Jika krisis di Suriah
dilepas dari semua unsur ekternal, seperti upaya kekuatan-kekuatan dunia untuk
mempertahankan pengaruhnya, faktor keamanan Israel, serta “proyek bulan sabit”
Syiah Shafawiyah (Iran), maka yang tersisa di dalam sebenarnya ada dua: Ahlus
Sunnah dan sekte Syiah, baik itu Rafidhah ataupun Nushairiyah. Dengan kata
lain, salah satu faktor penting yang justru memainkan peran yang sangat besar
dalam krisis di Suriah adalah faktor ideologi atau agama.
Faktor ideologi ini, khususnya Nushairiyah, merupakan akar
krisis Suriah, yang menjadi “bara dalam sekam” yang kemudian baru mencuat ke
permukaan publik dunia lewat Syrian Spring.
Nushairiyah sendiri merupakan salah satu gerakan
Bathiniyah, yaitu aliran yang mengklaim adanya tafsiran batin yang eksklusif
terhadap teks-teks syariat. Tafsiran batin itulah yang merupakan pengetahuan
sejati, yang luput dari mayoritas manusia. (al Hawali, 2010: 70).

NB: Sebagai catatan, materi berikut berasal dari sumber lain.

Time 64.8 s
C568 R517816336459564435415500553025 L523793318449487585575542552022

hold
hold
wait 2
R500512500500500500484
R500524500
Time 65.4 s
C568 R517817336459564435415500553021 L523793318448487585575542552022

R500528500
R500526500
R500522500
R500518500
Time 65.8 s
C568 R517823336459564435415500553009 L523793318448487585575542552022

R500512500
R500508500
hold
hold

Gerakan ini pecah dari induk semangnya, Syiah Itsna
‘Asyariyah, lewat propaganda pendirinya, Abu Syu’aib Muhammad ibn Nushair al
Bashri al Numayri (270 H). Ibn Nushair, yang namanya kelak menjadi simbol bagi
gerakan ini, mendaulat diri sebagai “al bab” atau gerbang rohani manusia kepada
Imam Hasan al Askari (imam ke-11 Syiah Itsna ‘Asyariyah) dan Imam Mahdi (imam
ke-12 Syi’ah Itsna ‘Asyariyah).
Dalam segi pemikiran, aliran ini memiliki kemiripan yang
sangat kuat dengan sekte-sekte radikal dan ekstrim dalam Syiah, khususnya
Qaramithah dan Itsna ‘Asyariyah. Mereka mengimani ketuhanan atau sifat
semi-ilahiyah sahabat Ali ibn Abi Thalib, memiliki ritual ganjil dan sistem
organisasi yang penuh rahasia dan tertutup.

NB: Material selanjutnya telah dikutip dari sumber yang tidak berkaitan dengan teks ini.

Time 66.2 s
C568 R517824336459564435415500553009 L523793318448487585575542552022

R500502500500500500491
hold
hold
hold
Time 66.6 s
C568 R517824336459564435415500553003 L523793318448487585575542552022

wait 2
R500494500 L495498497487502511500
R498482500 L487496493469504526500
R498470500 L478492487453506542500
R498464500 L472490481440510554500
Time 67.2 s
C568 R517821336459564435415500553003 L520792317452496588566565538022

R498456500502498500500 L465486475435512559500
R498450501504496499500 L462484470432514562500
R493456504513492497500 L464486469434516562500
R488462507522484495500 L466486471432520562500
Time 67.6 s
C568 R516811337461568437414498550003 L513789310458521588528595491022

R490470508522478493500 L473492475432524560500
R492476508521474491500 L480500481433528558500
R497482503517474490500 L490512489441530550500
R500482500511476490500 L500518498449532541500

Sebagian rahasia dan keyakinan sekte ini terbuka ke dunia
luar di abad ke-13 Hijriyah. Saat itu, seorang pengikut setia sekte Nushairiyah
bernama Sulaiman Afandi al Adzni terpengaruh gerakan misi dan beralih ke agama
Nasrani. Dia kemudian melarikan diri ke Beirut. Di sana, dia menulis buku
berjudul al Bakurah al Sulaimaniyah. Dia mengungkap ajaran-ajaran Nushairiyah
serta kritik yang dia ajukan dari sudut pandang barunya sebagai pemeluk
Nasrani.
Terang saja buku tersebut membuat gempar dan menjadikan
dia buronan Nushairiyah. Tapi pengikut Nushairiyah memilih jalan licik.

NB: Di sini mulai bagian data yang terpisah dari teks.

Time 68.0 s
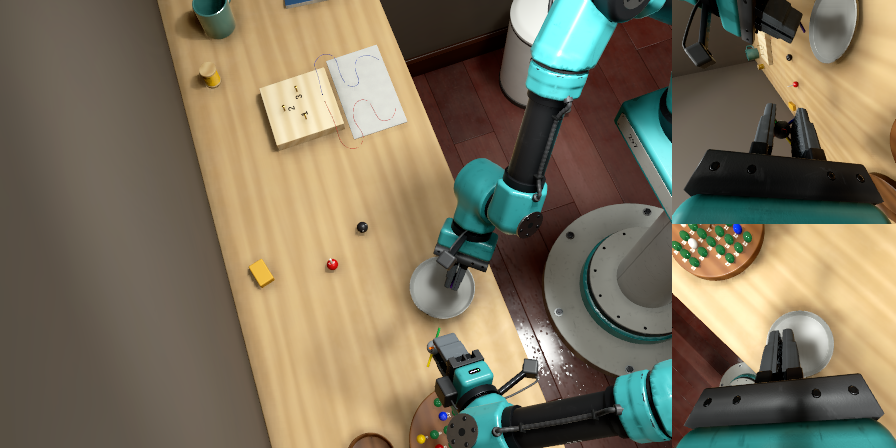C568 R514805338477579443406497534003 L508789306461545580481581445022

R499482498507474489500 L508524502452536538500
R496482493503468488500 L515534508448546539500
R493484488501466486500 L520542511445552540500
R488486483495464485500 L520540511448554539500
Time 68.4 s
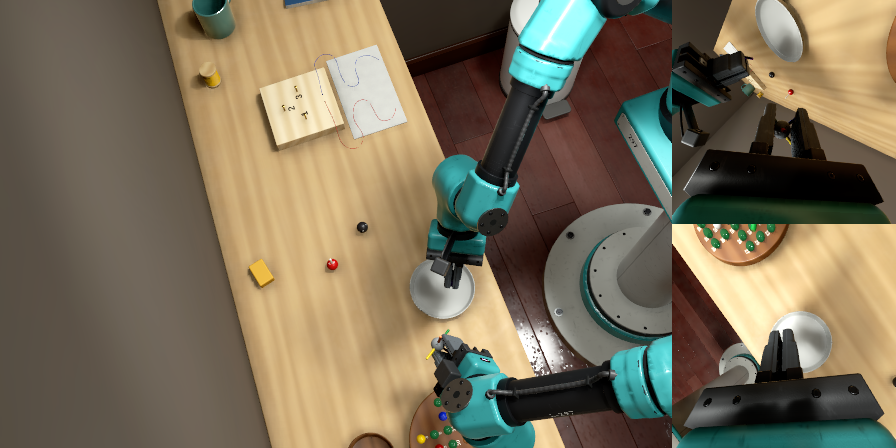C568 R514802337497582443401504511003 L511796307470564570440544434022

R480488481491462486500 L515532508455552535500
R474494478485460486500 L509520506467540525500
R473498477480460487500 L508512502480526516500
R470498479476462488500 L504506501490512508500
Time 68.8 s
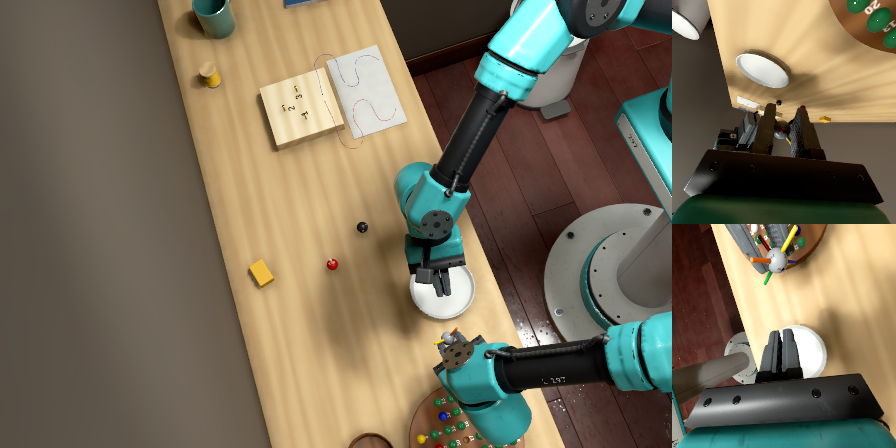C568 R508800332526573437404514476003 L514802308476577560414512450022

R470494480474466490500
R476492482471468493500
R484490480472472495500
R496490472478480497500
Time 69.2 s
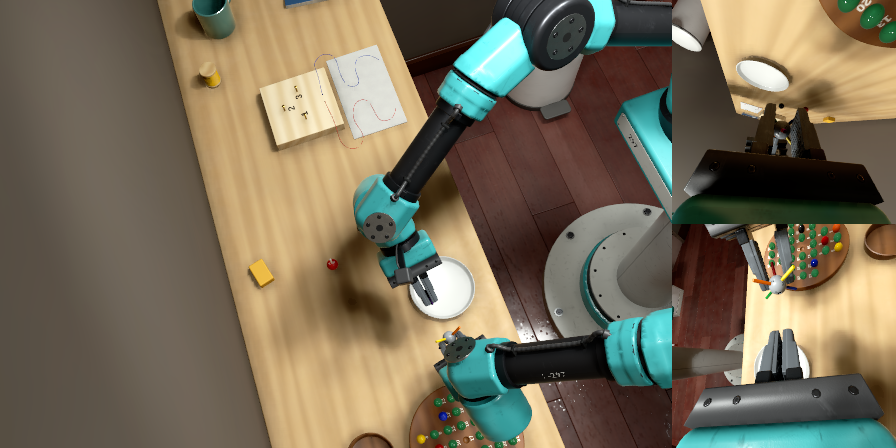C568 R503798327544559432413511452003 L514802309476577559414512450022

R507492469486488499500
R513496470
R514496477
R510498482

Keluarga al Adzni, yang loyal kepada ajaran sekte, membujuk dan mendekati al
Adzni untuk pulang kampung.
Setelah usaha yang tak kenal lelah, al Adzni akhirnya
masuk perangkap. Dia bersedia pulang kampung dengan jaminan keamanan. Setelah
tiba di wilayah Nushairiyah, Ladziqiyah (Latakia, Suriah), pengikut sekte
mencekiknya dan membakar jasadnya di tempat terbuka. (al Juhani, 2003:
390-394).
Dalam masyarakat Suriah modern, pengikut Nushairiyah
diperkirakan 10% dari total penduduk, atau sekitar 1.700.000 jiwa. Setengah
abad yang lalu, mereka mendiami daerah-daerah pinggiran, mengingat keyakinan mereka
yang jauh dari Islam dan umatnya. Tapi lewat pengikutnya, Hafiz al Assad yang
merebut kekuasaan di Suriah tahun 1970 M, orang-orang Nushairiyah melakukan
mobilisasi dan berpenetrasi ke pemerintahan dan militer. Pejabat-pejabat tinggi
negara dan militer yang umumnya Nushairi, pindah mukim ke kota-kota besar
Suriah.
Model pemerintahan yang dikembangkan oleh Hafiz al Assad
sejak berkuasanya adalah pemerintahan yang sektarian (al hukm al tha’ifi), yang
bertumpu pada pengikut Nushairiyah. Lingkaran kekuasaan hanya terdiri dari
pengikut sekte tersebut atau keluarga dekat Hafiz al Assad.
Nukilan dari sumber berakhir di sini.